Chen Weijun¹, Ju Ying¹, Liu Chunyang¹, Wang Liankai^{1, †}, Lu Keqing²

1School of Science, Changchun University of Science and Technology, Changchun 130022, China

2Institute of Electronics and Information Engineering, Tianjin Polytechnic University, Tianjin 300387, China

† Corresponding author. E-mail: wangliankai1@sina.com

Project supported by the National Natural Science Foundation of China (Grant No. 51602028), the Science and Technology Development Project of Jilin Province, China (Grant No. 20160520114JH), the Youth Science Fund of Changchun University of Science and Technology, China (Grant No. XQNJJ-2017-04), and the Natural Science Foundation of Tianjin City, China (Grant No. 13JCYBJC16400).

Abstract

Using the split-step Fourier transform method, we numerically investigate the generation of breathing solitons in the propagation and interactions of Airy–Gaussian (AiG) beams in a cubic–quintic nonlinear medium in one transverse dimension. We show that the propagation of single AiG beams can generate stable breathing solitons that do not accelerate within a certain initial power range.
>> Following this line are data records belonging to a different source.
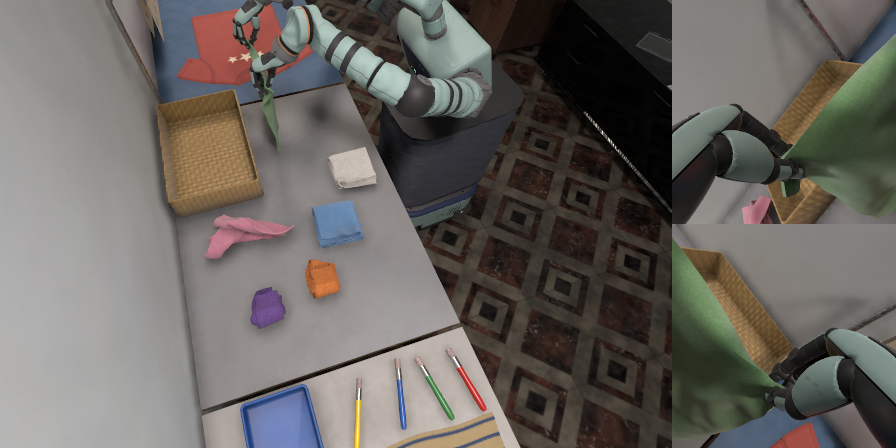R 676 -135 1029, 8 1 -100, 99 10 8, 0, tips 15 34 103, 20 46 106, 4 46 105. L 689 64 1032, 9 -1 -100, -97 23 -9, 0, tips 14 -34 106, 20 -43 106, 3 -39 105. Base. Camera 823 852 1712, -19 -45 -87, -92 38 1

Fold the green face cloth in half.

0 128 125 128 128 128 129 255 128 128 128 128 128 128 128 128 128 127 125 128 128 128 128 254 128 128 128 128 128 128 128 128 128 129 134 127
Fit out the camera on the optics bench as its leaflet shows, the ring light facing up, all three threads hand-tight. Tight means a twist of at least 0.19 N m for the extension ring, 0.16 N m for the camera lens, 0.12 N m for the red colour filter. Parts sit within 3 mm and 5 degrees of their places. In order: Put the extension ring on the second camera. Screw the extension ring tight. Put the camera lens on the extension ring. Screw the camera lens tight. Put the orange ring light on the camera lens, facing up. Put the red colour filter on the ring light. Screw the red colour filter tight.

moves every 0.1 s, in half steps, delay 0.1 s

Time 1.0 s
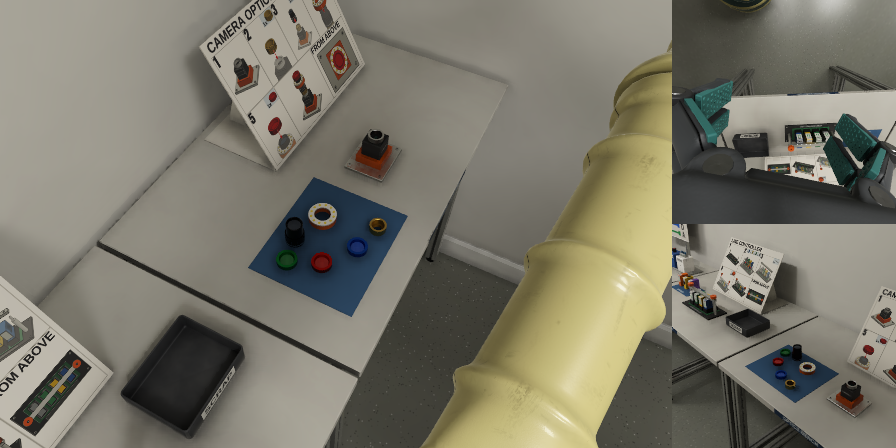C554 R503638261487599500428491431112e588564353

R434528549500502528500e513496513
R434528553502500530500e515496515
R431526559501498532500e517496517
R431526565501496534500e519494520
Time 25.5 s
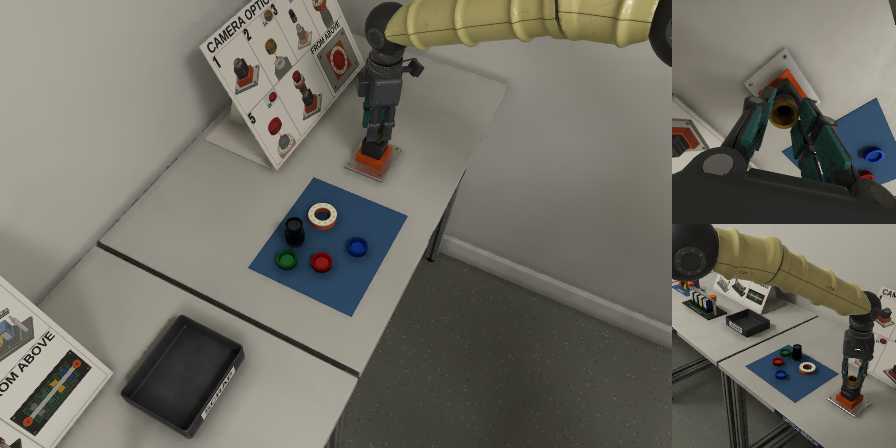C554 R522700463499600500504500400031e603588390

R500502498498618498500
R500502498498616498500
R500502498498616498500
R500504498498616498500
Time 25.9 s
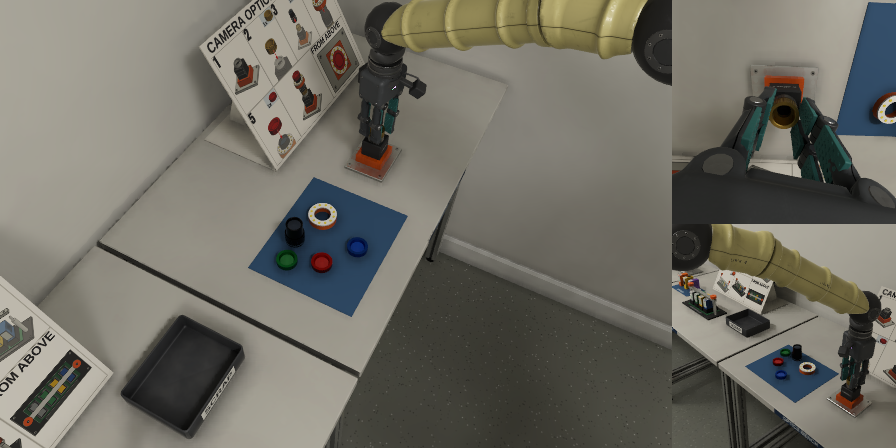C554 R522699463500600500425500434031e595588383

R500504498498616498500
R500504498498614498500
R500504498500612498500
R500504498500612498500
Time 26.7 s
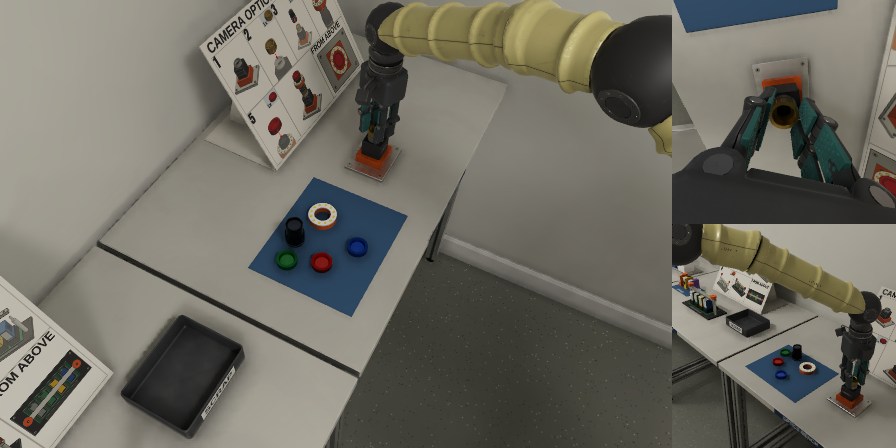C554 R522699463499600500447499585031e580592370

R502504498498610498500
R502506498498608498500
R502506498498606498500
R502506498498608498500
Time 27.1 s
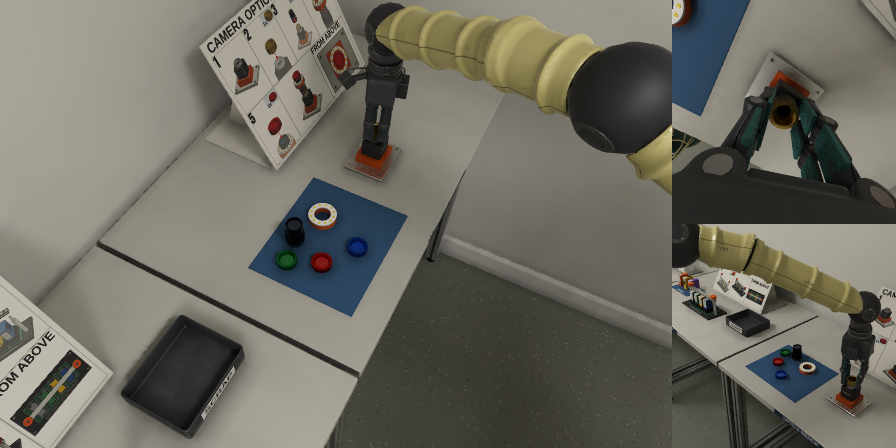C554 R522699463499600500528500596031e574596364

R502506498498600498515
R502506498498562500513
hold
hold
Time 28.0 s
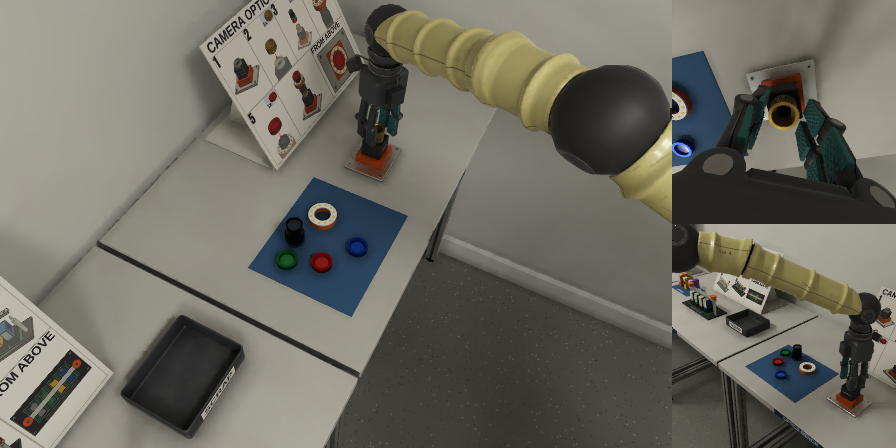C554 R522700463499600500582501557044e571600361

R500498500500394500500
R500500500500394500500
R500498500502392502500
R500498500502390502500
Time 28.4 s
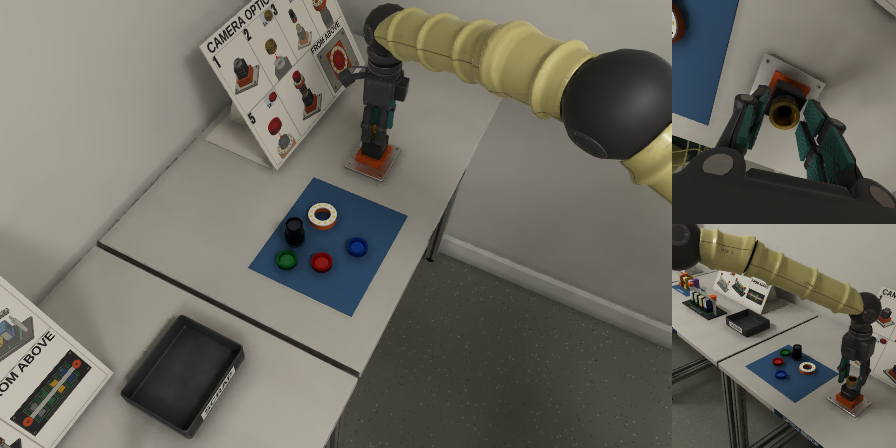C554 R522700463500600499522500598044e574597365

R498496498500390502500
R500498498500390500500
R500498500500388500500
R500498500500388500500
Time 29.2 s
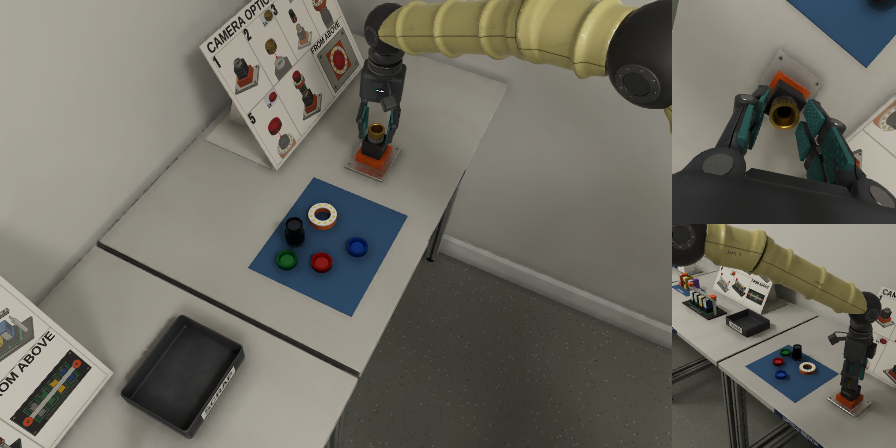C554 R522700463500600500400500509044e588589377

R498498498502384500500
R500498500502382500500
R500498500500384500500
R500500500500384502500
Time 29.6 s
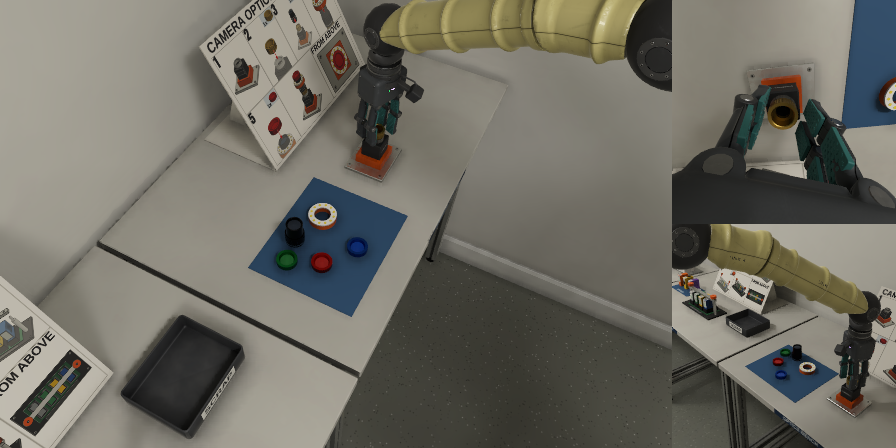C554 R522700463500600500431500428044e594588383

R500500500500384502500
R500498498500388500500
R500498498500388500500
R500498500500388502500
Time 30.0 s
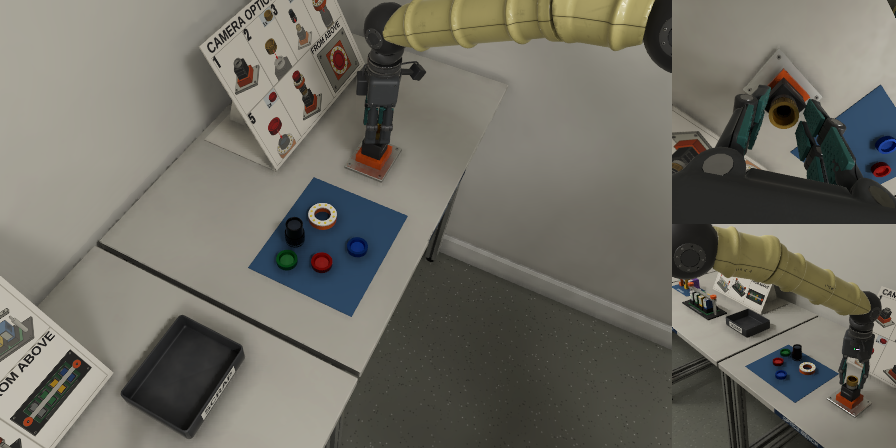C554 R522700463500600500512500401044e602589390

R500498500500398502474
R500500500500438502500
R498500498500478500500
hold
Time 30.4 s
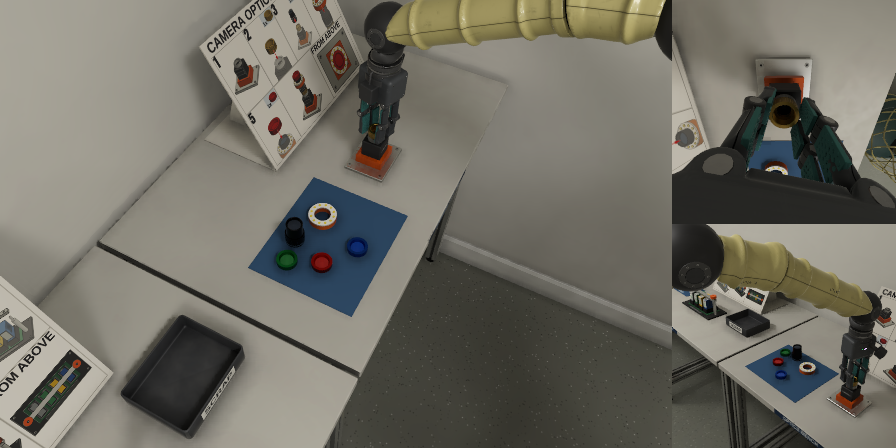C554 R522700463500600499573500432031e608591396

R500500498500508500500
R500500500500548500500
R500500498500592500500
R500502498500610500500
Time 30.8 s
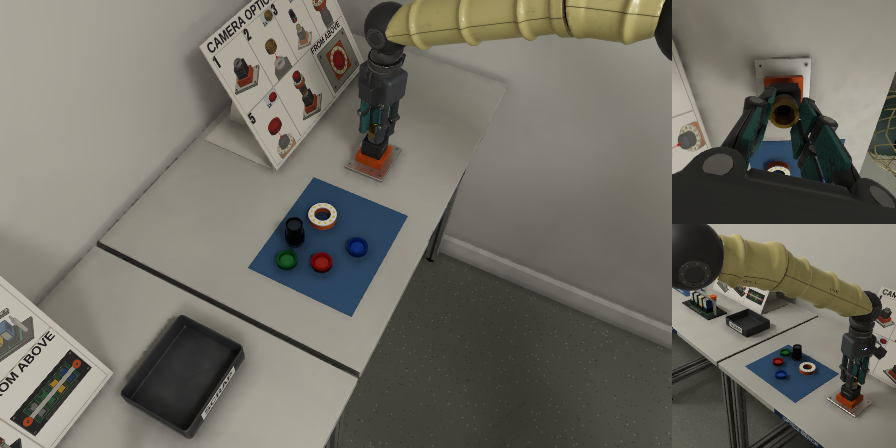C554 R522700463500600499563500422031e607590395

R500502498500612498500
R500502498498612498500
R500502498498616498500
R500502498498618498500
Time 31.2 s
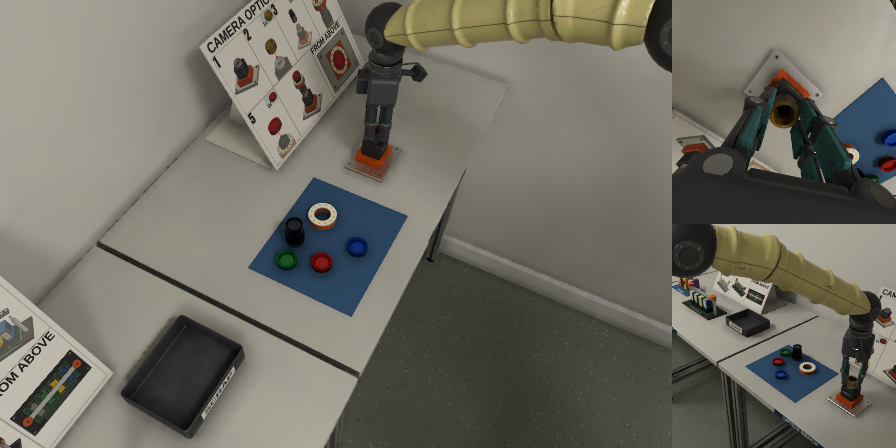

The propagation direction of these breathing solitons can be controlled by introducing a launch angle to the incident AiG beams. When two AiG beams accelerated in opposite directions interact with each other, different breathing solitons and soliton pairs are observed by adjusting the phase shift, the beam interval, the amplitudes, and the light field distribution of the initial AiG beams.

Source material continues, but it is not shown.